Idéal : "le fait que l'idéal ascétique ait tant signifié pour l'homme, voilà qui exprime le trait fondamental de la
volonté humaine, son horror vacui : elle a besoin d'un but, -et plutôt que de ne rien vouloir, elle veut le rien."
(Généalogie… III, 1) "Le prêtre ascétique est le désir incarné du vivre autrement, du vivre ailleurs, il est le
suprême degré de ce désir, sa ferveur et sa passion véritable." (Généalogie… III, 13) "c'est ce que signifie l'idéal
ascétique : il voulait dire que quelque chose manquait, qu'une immense lacune enveloppait l'homme, -incapable
de se justifier, de s'expliquer, de s'affirmer, il souffrait du problème de son sens. Il souffrait aussi d'autres choses,
il était pour l'essentiel un animal maladif : mais son problème n'était pas la souffrance en elle-même, c'était
l'absence de réponse au cri dont il interrogeait : "pourquoi souffrir?" " (…) "le non-sens de la souffrance, et non la
souffrance, est la malédiction qui a pesé jusqu'à présent sur l'humanité, -et l'idéal ascétique lui donnait un sens! "
(…) "En lui la souffrance était interprétée; l'immense vide semblait comblé; la porte se fermait devant le nihilisme
et son suicide.
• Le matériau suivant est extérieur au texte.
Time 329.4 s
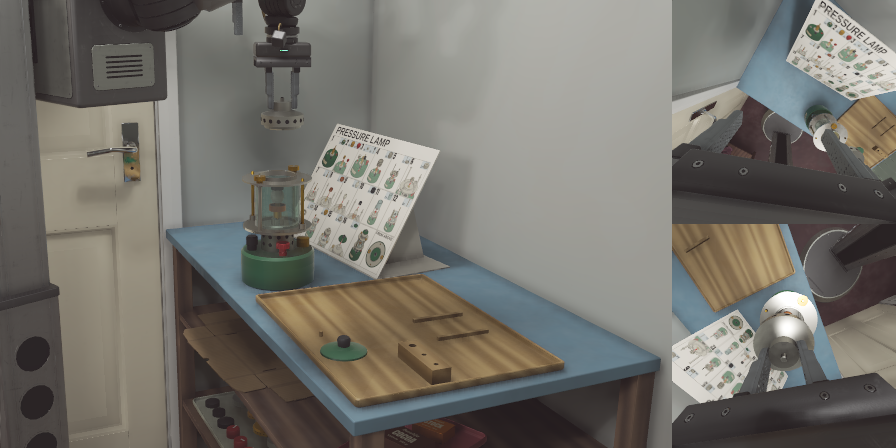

Sans aucun doute, l'interprétation entraînait une nouvelle souffrance, une souffrance plus
profonde, plus intime, plus venimeuse, plus dévorante : elle plaçait toute souffrance dans la perspective de la
faute…Mais malgré tout –l'homme ainsi était sauvé, il avait un sens, il cessait d'être comme une feuille dans le
vent, jouet de l'absurde, de la privation de sens, il pouvait désormais vouloir quelque chose, -et ce qu'il voulait,
pourquoi et par quoi il le voulait importe peu : la volonté elle-même était sauvée" (…) "…tout cela signifie, osons
le comprendre, une volonté de néant, une aversion de la vie, une révolte contre les conditions fondamentales de
la vie, mais cela est et demeure une volonté!… Et pour répéter à la fin ce que j'ai dit au début : l'homme aime
mieux vouloir le néant que ne pas vouloir…" (Généalogie… III, 28, fin) "La réapparition constante de ces
doctrinaires de la finalité de l'existence n'en a pas moins eu pour effet de modifier la nature humaine –cette
nature a désormais un besoin de plus, précisément le besoin de la constante réapparition de pareils doctrinaires,
de pareilles doctrines de la finalité. L'homme est devenu peu à peu un animal fantasque, lequel, plus que tout
autre animal, se trouve devoir satisfaire à une nécessité vitale : il faut que de temps en temps l'homme croie
savoir pourquoi il existe, son espèce ne saurait prospérer sans une confiance périodique dans la vie." (Gai
Savoir Folio, pp.51-52)
Lecture : "Evidemment, pour pouvoir pratiquer la lecture comme un art, une chose avant toute autre est
nécessaire, que l'on a parfaitement oubliée de nos jours –il se passera donc encore du temps avant que mes
écrits soient "lisibles"-, une chose qui nous demanderait presque d'être de la race bovine et certainement pas un
"homme moderne", je veux dire : savoir ruminer…" (Généalogie… Avant propos, 8) "Dans les moments où je
travaille beaucoup on ne voit pas de livres chez moi : je me garderais bien de laisser parler ou seulement penser
quelqu'un dans mon voisinage... " (Ecce Homo, "Pourquoi j'en sais si long?"§3) "Une autre mesure de
sagesse et de tactique défensive consiste à réagir le plus rarement possible, à se soustraire aux situations, aux
conditions qui vous condamneraient à suspendre en quelque sorte votre initiative et votre « liberté » pour devenir
un simple réactif. Je prends comme terme de comparaison nos rapports avec les livres. Le savant, qui ne fait
plus au fond que « déplacer » des livres - deux cents par jour pour un philologue de dispositions moyennes finit
par perdre radicalement la faculté de penser par lui-même. S'il ne remue plus de livres il cesse de penser. Il
répond simplement à une excitation, à une idée qu'il a lue, et finit par se contenter de réagir. Le savant dépense
toute sa force à approuver et à contredire, à critiquer du déjà pensé, lui-même ne pense plus du tout... Son
instinct de défense s'est usé, autrement il se garderait des livres. Le savant est un décadent. J'ai vu de mes yeux
des natures riches, douées et nées pour la liberté, ruinées dès la trentaine par la lecture et réduites pour jamais
au simple rôle d'allumettes qu'il faut frotter pour leur faire donner des étincelles, des « pensées ». Lire un livre de
bon matin, au lever du jour, en pleine fraîcheur d'esprit, en pleine aurore de la force, j'appelle cela du vice !"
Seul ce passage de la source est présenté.